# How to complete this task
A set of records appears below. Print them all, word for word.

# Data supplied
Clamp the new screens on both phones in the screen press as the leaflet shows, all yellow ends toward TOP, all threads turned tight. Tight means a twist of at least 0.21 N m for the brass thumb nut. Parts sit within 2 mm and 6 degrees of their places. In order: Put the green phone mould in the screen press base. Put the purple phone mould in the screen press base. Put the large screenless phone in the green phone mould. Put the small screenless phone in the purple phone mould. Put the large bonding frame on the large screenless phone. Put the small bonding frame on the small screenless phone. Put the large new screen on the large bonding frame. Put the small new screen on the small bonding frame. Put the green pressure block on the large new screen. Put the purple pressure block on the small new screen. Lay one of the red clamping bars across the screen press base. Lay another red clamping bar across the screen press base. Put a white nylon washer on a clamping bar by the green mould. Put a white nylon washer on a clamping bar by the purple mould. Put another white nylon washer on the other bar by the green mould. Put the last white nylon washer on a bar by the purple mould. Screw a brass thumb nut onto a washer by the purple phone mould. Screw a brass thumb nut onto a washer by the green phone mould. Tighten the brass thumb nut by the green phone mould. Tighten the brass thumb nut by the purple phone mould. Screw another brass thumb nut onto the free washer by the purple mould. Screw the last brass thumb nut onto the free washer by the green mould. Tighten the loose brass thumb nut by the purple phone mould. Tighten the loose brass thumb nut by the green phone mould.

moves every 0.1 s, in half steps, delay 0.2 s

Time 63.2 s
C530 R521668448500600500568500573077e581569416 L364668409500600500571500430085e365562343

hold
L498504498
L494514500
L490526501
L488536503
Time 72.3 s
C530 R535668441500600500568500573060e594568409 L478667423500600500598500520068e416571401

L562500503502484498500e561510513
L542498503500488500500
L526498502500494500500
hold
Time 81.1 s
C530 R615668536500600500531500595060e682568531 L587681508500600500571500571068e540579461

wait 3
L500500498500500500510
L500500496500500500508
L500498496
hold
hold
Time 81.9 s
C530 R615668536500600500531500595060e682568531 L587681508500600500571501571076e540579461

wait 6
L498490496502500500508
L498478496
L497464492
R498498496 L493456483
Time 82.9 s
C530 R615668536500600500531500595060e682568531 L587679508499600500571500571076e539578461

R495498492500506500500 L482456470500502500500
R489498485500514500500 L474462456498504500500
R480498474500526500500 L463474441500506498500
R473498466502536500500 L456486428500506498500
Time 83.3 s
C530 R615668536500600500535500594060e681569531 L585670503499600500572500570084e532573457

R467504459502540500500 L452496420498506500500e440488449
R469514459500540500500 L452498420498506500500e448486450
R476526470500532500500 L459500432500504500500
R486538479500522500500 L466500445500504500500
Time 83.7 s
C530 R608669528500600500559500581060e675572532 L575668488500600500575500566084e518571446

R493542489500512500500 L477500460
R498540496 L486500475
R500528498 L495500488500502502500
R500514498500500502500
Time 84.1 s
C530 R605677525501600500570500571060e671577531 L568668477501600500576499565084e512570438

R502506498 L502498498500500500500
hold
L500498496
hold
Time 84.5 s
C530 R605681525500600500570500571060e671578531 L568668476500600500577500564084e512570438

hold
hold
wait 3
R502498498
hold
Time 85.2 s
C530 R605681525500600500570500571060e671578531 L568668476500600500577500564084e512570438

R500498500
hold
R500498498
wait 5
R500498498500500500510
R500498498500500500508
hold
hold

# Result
Clamp the new screens on both phones in the screen press as the leaflet shows, all yellow ends toward TOP, all threads turned tight. Tight means a twist of at least 0.21 N m for the brass thumb nut. Parts sit within 2 mm and 6 degrees of their places. In order: Put the green phone mould in the screen press base. Put the purple phone mould in the screen press base. Put the large screenless phone in the green phone mould. Put the small screenless phone in the purple phone mould. Put the large bonding frame on the large screenless phone. Put the small bonding frame on the small screenless phone. Put the large new screen on the large bonding frame. Put the small new screen on the small bonding frame. Put the green pressure block on the large new screen. Put the purple pressure block on the small new screen. Lay one of the red clamping bars across the screen press base. Lay another red clamping bar across the screen press base. Put a white nylon washer on a clamping bar by the green mould. Put a white nylon washer on a clamping bar by the purple mould. Put another white nylon washer on the other bar by the green mould. Put the last white nylon washer on a bar by the purple mould. Screw a brass thumb nut onto a washer by the purple phone mould. Screw a brass thumb nut onto a washer by the green phone mould. Tighten the brass thumb nut by the green phone mould. Tighten the brass thumb nut by the purple phone mould. Screw another brass thumb nut onto the free washer by the purple mould. Screw the last brass thumb nut onto the free washer by the green mould. Tighten the loose brass thumb nut by the purple phone mould. Tighten the loose brass thumb nut by the green phone mould.

moves every 0.1 s, in half steps, delay 0.2 s

Time 63.2 s
C530 R521668448500600500568500573077e581569416 L364668409500600500571500430085e365562343

hold
L498504498
L494514500
L490526501
L488536503
Time 72.3 s
C530 R535668441500600500568500573060e594568409 L478667423500600500598500520068e416571401

L562500503502484498500e561510513
L542498503500488500500
L526498502500494500500
hold
Time 81.1 s
C530 R615668536500600500531500595060e682568531 L587681508500600500571500571068e540579461

wait 3
L500500498500500500510
L500500496500500500508
L500498496
hold
hold
Time 81.9 s
C530 R615668536500600500531500595060e682568531 L587681508500600500571501571076e540579461

wait 6
L498490496502500500508
L498478496
L497464492
R498498496 L493456483
Time 82.9 s
C530 R615668536500600500531500595060e682568531 L587679508499600500571500571076e539578461

R495498492500506500500 L482456470500502500500
R489498485500514500500 L474462456498504500500
R480498474500526500500 L463474441500506498500
R473498466502536500500 L456486428500506498500
Time 83.3 s
C530 R615668536500600500535500594060e681569531 L585670503499600500572500570084e532573457

R467504459502540500500 L452496420498506500500e440488449
R469514459500540500500 L452498420498506500500e448486450
R476526470500532500500 L459500432500504500500
R486538479500522500500 L466500445500504500500
Time 83.7 s
C530 R608669528500600500559500581060e675572532 L575668488500600500575500566084e518571446

R493542489500512500500 L477500460
R498540496 L486500475
R500528498 L495500488500502502500
R500514498500500502500
Time 84.1 s
C530 R605677525501600500570500571060e671577531 L568668477501600500576499565084e512570438

R502506498 L502498498500500500500
hold
L500498496
hold
Time 84.5 s
C530 R605681525500600500570500571060e671578531 L568668476500600500577500564084e512570438

hold
hold
wait 3
R502498498
hold
Time 85.2 s
C530 R605681525500600500570500571060e671578531 L568668476500600500577500564084e512570438

R500498500
hold
R500498498
wait 5
R500498498500500500510
R500498498500500500508
hold
hold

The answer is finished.